なお、この実施形態では物品WはパレットPに載置された状態でパレットPと一体に移動するため、パレットP自体を「物品」としてもよいし、物品WとパレットPを合わせたものを「物品」としてもよい。
【0019】
リフト装置3のX方向片側には、スタッカクレーン2が停止可能である。スタッカクレーン2は、Y方向に延びる走行レール8上を走行可能である。スタッカクレーン2は、走行部9と、移載部10とを有している。移載部10は、上下方向に移動可能であり、さらに物品Wを移載するためのスライドフォーク11を有している。スライドフォーク11は、移載部10からX方向片側にスライド可能になっている。
【0020】
(2)リフト装置
リフト装置3は、主に、ローラ機構13と、リフタ15とを有している。ローラ機構13は、フレーム17と、複数のフリーローラ19とを有している。フレーム17は、地面より高い位置に配置された部材であり、上面17aを有している。フリーローラ19は、フレーム17において回転自在に支持されている。フリーローラは、Y方向に一定の間隔をあけて並んでおり、回転軸はX方向に平行になっている。
【0021】
フレーム17のY方向下側が搬入方向手前側であり、Y方向上側が搬入方向奥側である。フレーム17の搬入奥側には、奥側ストッパ21が設けられている。奥側ストッパ21は、プレート部材であり、フレーム17の上面17aからさらに上方に延びている。
【0022】
フレーム17のX方向両側には、フレーム17から離れた位置に側方ガイド23が設けられている。側方ガイド23は、フレーム17の上面17aよりさらに上方の位置に配置されている。なお、図では、側方ガイド23を支持する構造は省略されている。
【0023】
リフタ15は、基台27と、昇降台29と、昇降機構31と、昇降シャフト33とを有している。基台27は、地面に載置されている。昇降台29は、基台27の上方に配置されている。昇降機構31は、シザース機構を有しており、基台27と昇降台29を連結すると共に、昇降台29を基台27に対して上下動させる。昇降台29は、図1から明らかなように、フレーム17よりX方向両側に幅が広くなっている。昇降シャフト33は、昇降台29の四隅から上方に延びており、フレーム17のX方向両側に2本ずつ配置されている。なお、昇降シャフト33同士は、図示しないが、互いに連結されていてもよい。
【0024】
搬入方向(Y方向)手前の昇降シャフト33には、手前側規制部材35が設けられている。
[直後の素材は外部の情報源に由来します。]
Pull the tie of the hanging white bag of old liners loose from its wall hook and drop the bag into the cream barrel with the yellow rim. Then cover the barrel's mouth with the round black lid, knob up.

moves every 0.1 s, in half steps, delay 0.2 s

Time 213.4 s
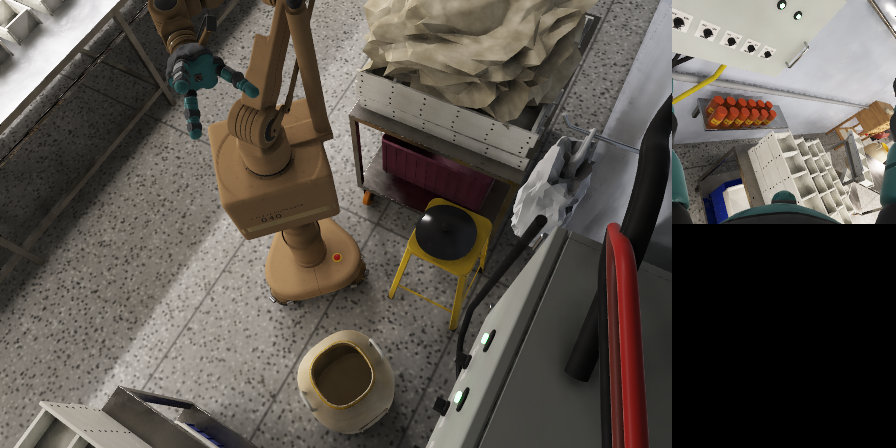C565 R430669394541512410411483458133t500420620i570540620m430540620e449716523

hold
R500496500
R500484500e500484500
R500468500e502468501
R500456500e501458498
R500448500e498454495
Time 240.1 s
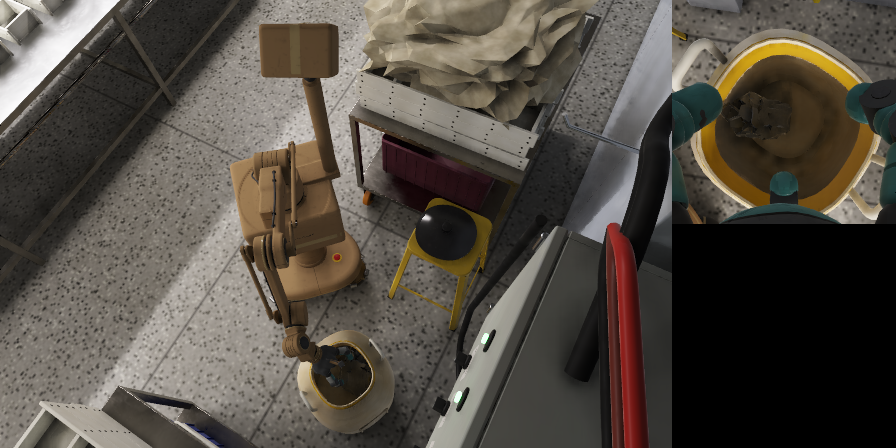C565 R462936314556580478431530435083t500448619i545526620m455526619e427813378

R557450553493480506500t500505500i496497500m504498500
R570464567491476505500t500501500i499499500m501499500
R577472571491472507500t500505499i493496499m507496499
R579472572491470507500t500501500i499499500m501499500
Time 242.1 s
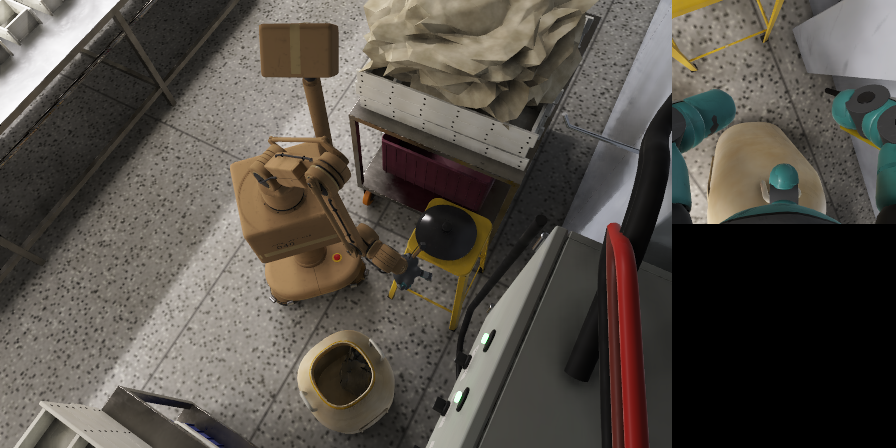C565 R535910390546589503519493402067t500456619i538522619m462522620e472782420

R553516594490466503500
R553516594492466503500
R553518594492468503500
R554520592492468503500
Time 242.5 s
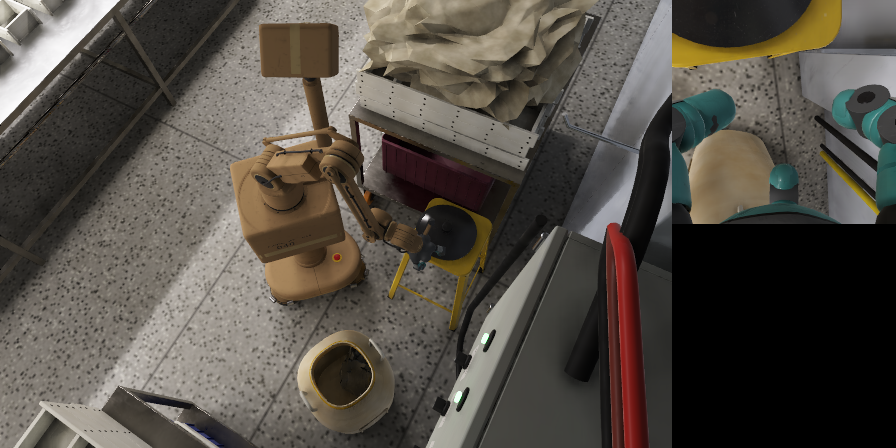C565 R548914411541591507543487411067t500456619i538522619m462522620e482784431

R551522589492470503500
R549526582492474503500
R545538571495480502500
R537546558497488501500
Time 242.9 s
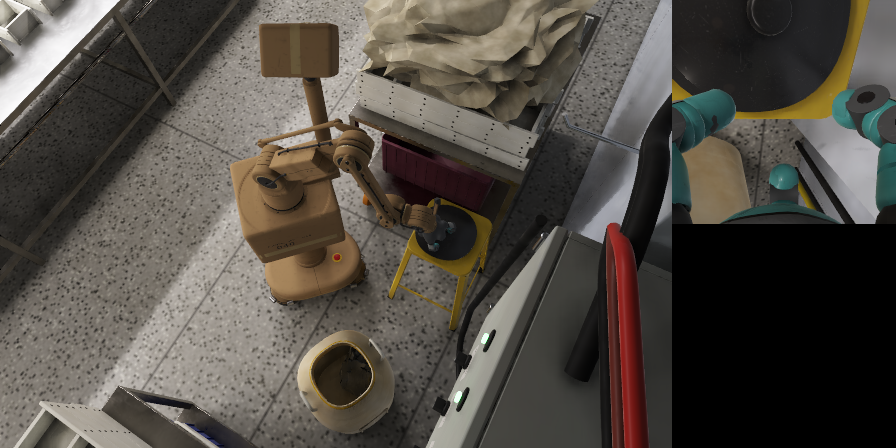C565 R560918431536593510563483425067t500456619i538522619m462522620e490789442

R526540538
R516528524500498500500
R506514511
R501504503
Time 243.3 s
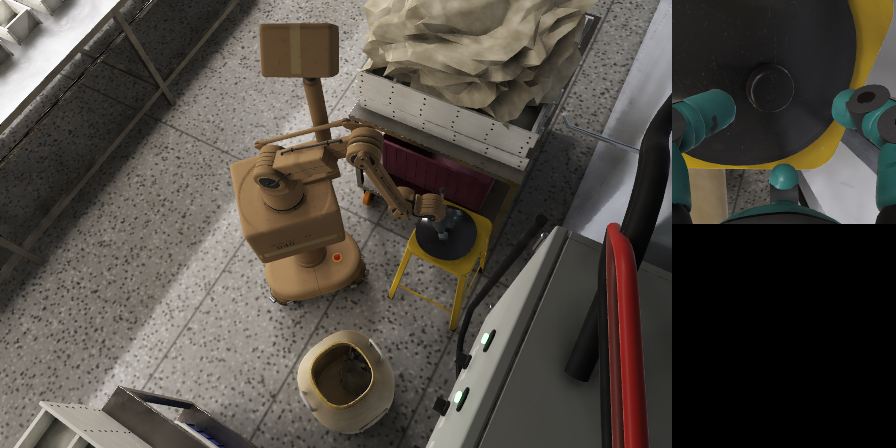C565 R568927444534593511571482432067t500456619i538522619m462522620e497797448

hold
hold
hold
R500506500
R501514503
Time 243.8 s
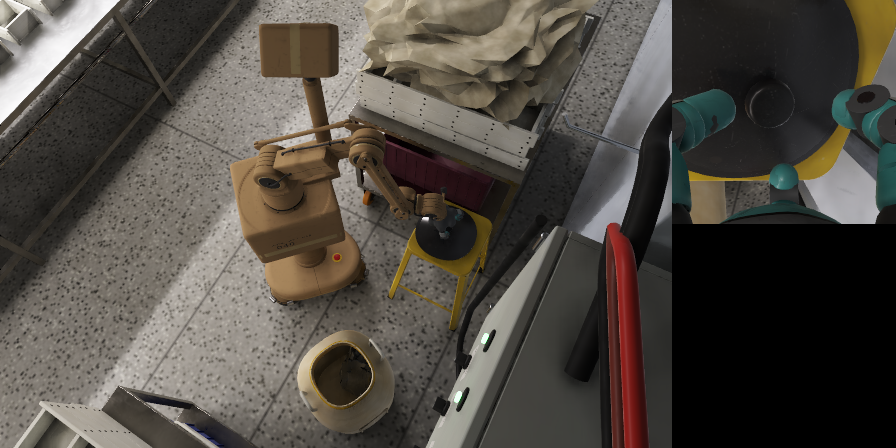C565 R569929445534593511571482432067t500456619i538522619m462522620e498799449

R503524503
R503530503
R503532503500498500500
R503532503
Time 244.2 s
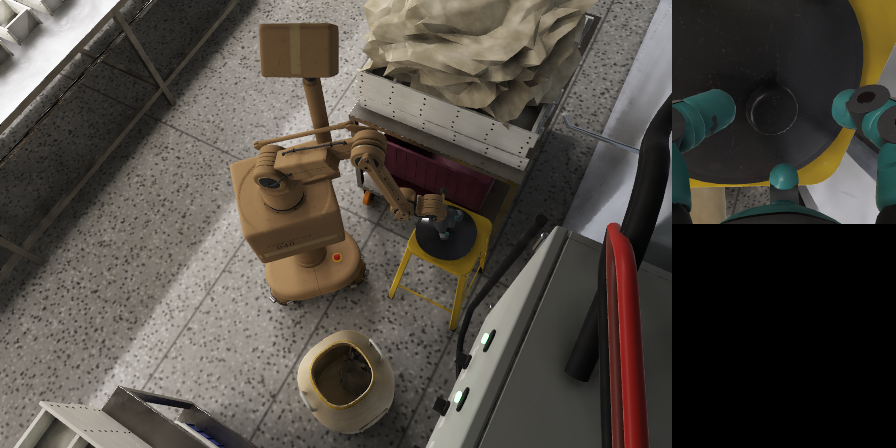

手前側規制部材35は、昇降シャフト33とともに上下動するとともに、物品Wの動きを規制するための部材である。手前側規制部材35は、上下方向に延びるプレート部材であって、下端部と昇降シャフト33の上端が連結部材37によって連結されている。手前側規制部材35の位置は、フレーム17の搬入方向手前側端付近である。
【0025】
(3)搬送台車
搬送台車5は、図1に矢印で示すように、X方向右側からリフト装置3のY方向手前側に移動可能である。搬送台車5は自動走行でも手動走行でもよい。
【0026】
(4)プッシャ
プッシャ7は、図1および図2から明らかなように、搬送台車5がリフト装置3のY方向手前側に配置された状態にあるときに、リフト装置3との間に搬送台車5を挟む位置に配置されている。つまり、リフト装置3、搬送台車5,プッシャ7がY方向に並んで一直線上に配置されている。この状態で、プッシャ7は、搬送台車5上の物品Wをリフト装置3に向けて押し出すことができる。
【0027】
プッシャ7は、プッシュ部材39と、駆動機構(図示せず)と有している。なお、プッシュ部材39のX方向幅は、リフト装置3の一対の手前側規制部材35同士のX方向幅より短くなっており、しかもプッシュ部材39がリフト装置3に最も接近した状態でもプッシュ部材39が一対の手前側規制部材35に干渉しないようになっている。
【0028】
(5)リフト装置の制御構成
図3を用いて、リフト装置3の制御構成について説明する。図3は、リフト装置の制御構成を示すブロック図である。
【0029】
制御部41は、CPU、RAM、ROMからなるコンピュータであって、メモリから読み込まれたプログラムを実行することで制御動作を行う。制御部41には、昇降駆動部43と、光電センサ45と、リミットスイッチ47が接続されている。昇降駆動部43は、制御部41からの指令に基づいて昇降機構31を駆動する。光電センサ45は、リフト装置3のフレーム17上に物品Wが置かれているか否かを検出する。リミットスイッチ47は、昇降シャフト33の上面に物品Wが置かれているか否かを検出する。
【0030】
(6)リフト装置の制御動作
図4を用いて、リフト装置3の制御動作を説明する。図4は、リフト装置の制御動作を示すフローチャートである。
【0031】
初期状態では、図2に示すように、リフト装置3の昇降シャフト33および昇降台29は下方位置に配置されている。したがって、昇降シャフト33の上面および手前側規制部材35の上端は、フレーム17の上面17aおよびフリーローラ19の上面より下方の位置にある。
【0032】
ステップS1では、制御部41は、物品Wがプッシャ7に押されてフレーム17およびフリーローラ19上に搬送されてくるのを待つ。制御部41が光電センサ45からの信号により物品Wが搬入されたと判断すると、プロセスは制御ステップS2に移行する。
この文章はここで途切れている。